DiffPortrait3D
DiffPortrait3D copied to clipboard
I am curious about how the Reference Net works.
Thank you for sharing your amazing code.
I have a question and would like to leave it here.
I was curious about how the Appearance Ref works.
So, I looked into how the "image_control" in the condition dictionary (represented as variable c in the code) works.
# inference.py
for i in range(conditions.shape[0] // nSample):
print("Generate Image {} in {} images".format(nSample * i, conditions.shape[0]))
inpaint = None
if args.denoise_from_fea_map:
fea_map_enc = infer_model.get_first_stage_encoding(infer_model.encode_first_stage(fea_condtion[i*nSample: i*nSample+nSample]))

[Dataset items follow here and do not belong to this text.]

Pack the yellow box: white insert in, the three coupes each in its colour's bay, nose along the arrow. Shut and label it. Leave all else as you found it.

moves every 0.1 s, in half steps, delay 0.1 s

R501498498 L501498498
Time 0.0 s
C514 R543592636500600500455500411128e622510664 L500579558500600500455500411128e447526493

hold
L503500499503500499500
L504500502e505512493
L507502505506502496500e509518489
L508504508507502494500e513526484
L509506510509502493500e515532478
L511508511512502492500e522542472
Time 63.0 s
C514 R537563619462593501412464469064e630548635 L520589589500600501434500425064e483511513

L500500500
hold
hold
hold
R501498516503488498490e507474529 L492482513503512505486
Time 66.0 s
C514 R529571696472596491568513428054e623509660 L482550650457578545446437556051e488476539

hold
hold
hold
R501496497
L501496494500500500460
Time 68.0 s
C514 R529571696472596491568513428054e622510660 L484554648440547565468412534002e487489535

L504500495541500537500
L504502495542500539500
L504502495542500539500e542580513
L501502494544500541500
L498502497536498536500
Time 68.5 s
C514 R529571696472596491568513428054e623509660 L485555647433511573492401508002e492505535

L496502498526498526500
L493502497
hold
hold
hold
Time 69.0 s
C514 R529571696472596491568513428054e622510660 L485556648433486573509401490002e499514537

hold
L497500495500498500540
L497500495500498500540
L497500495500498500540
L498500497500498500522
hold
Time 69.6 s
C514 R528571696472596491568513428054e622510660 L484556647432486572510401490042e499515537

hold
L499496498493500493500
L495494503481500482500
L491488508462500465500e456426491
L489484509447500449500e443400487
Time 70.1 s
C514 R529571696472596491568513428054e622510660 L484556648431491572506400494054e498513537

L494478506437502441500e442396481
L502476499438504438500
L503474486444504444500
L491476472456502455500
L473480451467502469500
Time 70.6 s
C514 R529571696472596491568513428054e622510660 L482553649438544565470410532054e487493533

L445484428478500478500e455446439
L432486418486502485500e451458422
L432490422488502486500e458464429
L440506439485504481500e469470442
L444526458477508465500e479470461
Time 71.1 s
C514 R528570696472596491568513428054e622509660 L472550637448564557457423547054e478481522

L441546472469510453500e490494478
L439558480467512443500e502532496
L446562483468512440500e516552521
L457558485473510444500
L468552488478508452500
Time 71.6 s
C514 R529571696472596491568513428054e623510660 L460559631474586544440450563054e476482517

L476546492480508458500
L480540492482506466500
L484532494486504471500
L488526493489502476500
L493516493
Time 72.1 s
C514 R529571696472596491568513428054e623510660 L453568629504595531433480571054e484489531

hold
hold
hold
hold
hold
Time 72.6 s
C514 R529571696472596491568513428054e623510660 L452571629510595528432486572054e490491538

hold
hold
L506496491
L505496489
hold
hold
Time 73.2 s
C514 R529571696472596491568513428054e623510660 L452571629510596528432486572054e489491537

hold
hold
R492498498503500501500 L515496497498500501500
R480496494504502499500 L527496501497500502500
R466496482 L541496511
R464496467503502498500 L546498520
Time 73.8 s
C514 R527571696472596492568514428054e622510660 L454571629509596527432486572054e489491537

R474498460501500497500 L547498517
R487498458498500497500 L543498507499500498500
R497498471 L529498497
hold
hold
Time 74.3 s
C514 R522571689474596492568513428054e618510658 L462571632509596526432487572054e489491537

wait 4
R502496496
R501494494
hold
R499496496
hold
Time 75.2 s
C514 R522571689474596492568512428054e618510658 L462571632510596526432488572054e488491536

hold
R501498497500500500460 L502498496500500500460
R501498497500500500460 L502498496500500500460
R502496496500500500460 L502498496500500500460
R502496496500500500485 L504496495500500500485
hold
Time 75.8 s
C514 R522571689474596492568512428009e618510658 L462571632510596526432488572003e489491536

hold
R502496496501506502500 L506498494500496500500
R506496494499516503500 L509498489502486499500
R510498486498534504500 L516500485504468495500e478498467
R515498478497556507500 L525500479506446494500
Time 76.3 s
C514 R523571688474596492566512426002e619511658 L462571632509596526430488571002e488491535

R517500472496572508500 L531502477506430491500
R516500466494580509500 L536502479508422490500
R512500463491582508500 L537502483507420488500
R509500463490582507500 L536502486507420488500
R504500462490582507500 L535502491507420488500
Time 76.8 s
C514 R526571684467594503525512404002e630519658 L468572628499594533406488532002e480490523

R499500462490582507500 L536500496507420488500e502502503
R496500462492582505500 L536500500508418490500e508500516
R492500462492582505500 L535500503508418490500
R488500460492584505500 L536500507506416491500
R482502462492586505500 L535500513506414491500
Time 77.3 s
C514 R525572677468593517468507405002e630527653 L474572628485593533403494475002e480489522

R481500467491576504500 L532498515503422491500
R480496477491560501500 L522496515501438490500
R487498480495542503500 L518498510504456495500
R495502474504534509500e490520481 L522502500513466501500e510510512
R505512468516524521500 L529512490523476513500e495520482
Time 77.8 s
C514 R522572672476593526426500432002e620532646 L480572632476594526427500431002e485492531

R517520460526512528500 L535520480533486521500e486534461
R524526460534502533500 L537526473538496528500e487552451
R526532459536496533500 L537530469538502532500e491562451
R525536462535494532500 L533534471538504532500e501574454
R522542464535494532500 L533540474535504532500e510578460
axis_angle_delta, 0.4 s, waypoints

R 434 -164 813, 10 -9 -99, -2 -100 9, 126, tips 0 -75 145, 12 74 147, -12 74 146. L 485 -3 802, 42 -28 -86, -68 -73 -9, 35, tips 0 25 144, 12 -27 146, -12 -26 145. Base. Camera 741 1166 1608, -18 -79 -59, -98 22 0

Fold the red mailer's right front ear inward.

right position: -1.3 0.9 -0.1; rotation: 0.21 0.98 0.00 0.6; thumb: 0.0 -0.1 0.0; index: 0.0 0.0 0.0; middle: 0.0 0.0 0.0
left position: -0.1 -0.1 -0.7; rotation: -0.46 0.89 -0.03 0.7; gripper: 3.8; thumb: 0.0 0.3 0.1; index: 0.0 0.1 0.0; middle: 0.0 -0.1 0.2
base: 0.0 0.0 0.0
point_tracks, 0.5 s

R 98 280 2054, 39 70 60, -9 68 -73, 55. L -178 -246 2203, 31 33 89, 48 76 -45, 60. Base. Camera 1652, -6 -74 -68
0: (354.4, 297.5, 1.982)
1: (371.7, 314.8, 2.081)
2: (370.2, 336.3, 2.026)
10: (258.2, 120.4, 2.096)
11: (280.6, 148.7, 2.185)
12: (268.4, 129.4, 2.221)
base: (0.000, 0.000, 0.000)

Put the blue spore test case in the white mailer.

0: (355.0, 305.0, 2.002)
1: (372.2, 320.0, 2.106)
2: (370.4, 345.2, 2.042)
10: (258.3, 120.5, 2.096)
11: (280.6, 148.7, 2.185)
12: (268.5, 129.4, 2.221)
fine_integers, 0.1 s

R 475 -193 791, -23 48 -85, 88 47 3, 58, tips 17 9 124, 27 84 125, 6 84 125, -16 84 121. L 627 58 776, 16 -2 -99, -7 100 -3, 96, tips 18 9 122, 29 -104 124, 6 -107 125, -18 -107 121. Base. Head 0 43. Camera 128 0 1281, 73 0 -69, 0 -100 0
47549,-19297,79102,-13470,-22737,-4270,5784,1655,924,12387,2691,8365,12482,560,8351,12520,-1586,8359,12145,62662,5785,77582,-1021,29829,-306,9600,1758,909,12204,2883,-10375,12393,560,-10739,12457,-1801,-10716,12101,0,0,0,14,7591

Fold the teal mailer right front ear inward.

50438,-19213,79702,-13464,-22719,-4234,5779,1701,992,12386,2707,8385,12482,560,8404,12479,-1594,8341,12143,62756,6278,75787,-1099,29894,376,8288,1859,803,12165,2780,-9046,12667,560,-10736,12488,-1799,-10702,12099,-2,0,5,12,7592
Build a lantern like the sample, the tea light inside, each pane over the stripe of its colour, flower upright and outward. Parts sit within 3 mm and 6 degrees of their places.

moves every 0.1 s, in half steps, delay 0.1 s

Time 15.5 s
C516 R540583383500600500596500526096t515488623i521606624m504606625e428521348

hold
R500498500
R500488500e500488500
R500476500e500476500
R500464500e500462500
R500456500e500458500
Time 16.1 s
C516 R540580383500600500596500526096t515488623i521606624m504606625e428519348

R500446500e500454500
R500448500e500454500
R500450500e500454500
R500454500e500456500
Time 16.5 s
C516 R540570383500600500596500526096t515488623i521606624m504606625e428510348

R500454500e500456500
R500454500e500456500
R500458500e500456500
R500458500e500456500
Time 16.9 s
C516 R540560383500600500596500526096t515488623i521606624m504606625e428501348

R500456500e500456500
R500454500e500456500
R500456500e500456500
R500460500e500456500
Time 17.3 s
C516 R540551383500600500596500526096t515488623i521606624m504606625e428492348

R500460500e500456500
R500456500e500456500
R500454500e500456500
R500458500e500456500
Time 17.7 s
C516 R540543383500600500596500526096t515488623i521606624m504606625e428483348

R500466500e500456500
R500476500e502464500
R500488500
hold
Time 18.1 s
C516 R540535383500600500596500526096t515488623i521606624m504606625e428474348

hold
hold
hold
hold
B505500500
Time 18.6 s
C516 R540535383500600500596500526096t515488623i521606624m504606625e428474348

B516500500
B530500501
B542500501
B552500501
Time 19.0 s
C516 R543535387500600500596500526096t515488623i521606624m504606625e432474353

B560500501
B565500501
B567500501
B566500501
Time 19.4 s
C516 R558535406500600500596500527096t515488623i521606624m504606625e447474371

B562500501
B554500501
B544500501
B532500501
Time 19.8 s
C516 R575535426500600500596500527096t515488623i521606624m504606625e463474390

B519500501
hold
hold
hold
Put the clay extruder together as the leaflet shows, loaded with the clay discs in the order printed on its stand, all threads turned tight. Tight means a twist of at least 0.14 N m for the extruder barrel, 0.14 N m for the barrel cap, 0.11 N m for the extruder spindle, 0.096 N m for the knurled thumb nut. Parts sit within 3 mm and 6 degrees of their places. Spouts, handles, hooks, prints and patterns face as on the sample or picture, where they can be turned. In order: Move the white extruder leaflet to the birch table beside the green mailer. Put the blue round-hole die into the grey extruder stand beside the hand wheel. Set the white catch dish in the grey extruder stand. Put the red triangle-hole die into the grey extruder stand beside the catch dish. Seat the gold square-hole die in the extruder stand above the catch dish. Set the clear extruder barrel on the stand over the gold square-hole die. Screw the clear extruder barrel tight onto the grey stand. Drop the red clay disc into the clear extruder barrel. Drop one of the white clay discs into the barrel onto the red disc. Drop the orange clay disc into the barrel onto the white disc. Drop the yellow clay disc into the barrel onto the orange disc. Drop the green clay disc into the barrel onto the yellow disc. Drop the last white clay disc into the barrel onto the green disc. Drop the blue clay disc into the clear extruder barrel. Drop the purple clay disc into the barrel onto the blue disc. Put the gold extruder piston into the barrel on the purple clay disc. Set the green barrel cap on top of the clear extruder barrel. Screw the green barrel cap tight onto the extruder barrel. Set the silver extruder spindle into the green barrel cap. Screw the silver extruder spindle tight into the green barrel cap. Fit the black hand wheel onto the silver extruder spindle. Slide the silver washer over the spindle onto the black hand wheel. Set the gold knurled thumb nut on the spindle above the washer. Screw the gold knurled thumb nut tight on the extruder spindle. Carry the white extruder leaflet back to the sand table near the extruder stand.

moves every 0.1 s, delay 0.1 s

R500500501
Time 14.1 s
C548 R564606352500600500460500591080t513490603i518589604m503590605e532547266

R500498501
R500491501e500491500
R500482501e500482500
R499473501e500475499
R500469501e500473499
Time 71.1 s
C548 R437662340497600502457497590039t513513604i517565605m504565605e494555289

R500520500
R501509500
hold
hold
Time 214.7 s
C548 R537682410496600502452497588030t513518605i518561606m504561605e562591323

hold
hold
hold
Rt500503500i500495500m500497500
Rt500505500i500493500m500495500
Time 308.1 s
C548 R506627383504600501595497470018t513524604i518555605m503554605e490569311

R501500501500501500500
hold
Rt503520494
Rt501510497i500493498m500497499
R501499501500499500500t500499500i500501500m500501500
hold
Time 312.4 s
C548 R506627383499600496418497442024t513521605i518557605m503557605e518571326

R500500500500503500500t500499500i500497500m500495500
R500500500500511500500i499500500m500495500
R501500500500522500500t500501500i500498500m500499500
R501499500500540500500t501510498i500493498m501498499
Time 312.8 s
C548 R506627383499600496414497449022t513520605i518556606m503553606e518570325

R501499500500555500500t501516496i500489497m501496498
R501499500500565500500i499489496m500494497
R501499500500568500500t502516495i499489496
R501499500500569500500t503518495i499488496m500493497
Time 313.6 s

c = {"c_concat": [conditions[i*nSample: i*nSample+nSample]], "c_crossattn": [c_cross], "image_control": cond_img_cat, 'feature_control':fea_map_enc}
if args.control_mode == "controlnet_important":
uc = {"c_concat": [conditions[i*nSample: i*nSample+nSample]], "c_crossattn": [uc_cross]}
else:
uc = {"c_concat": [conditions[i*nSample: i*nSample+nSample]], "c_crossattn": [uc_cross], "image_control": cond_img_cat}
c['wonoise'] = True
uc['wonoise'] = True
At this point, I discovered that in the function p_sample_ddim of the class DDIMSampler_ReferenceOnly, cond_image_start is concatenated with the timestep to become reference_image_noisy.
def p_sample_ddim(
...
if 'image_control' in c and c['image_control'] is not None:
cond_image_start = torch.cat(c['image_control'], 1)
# cond_image_start = self.model.get_first_stage_encoding(self.model.encode_first_stage(cond_image_hint))
if c['wonoise']:
reference_image_noisy = cond_image_start
else:
reference_image_noisy = self.model.q_sample(cond_image_start,t)
...
model_uncond = self.model.apply_model(x_in, t_in, c_in, None, uc=True)
This reference_image_noisy is also an input to the function apply_model of the class LatentDiffusionReferenceOnly.
However, looking at the code, it seems that reference_image_noisy is not being utilized.
def apply_model(self, x_noisy, t, cond, reference_image_noisy=None ,return_ids=False):
if isinstance(cond, dict):
# hybrid case, cond is expected to be a dict
pass
else:
if not isinstance(cond, list):
cond = [cond]
key = 'c_concat' if self.model.conditioning_key == 'concat' else 'c_crossattn'
cond = {key: cond}
x_recon = self.model(x_noisy, t, **cond)
if isinstance(x_recon, tuple) and not return_ids:
return x_recon[0]
else:
return x_recon
I am curious about how reference_image_noisy serves the role of an appearance reference.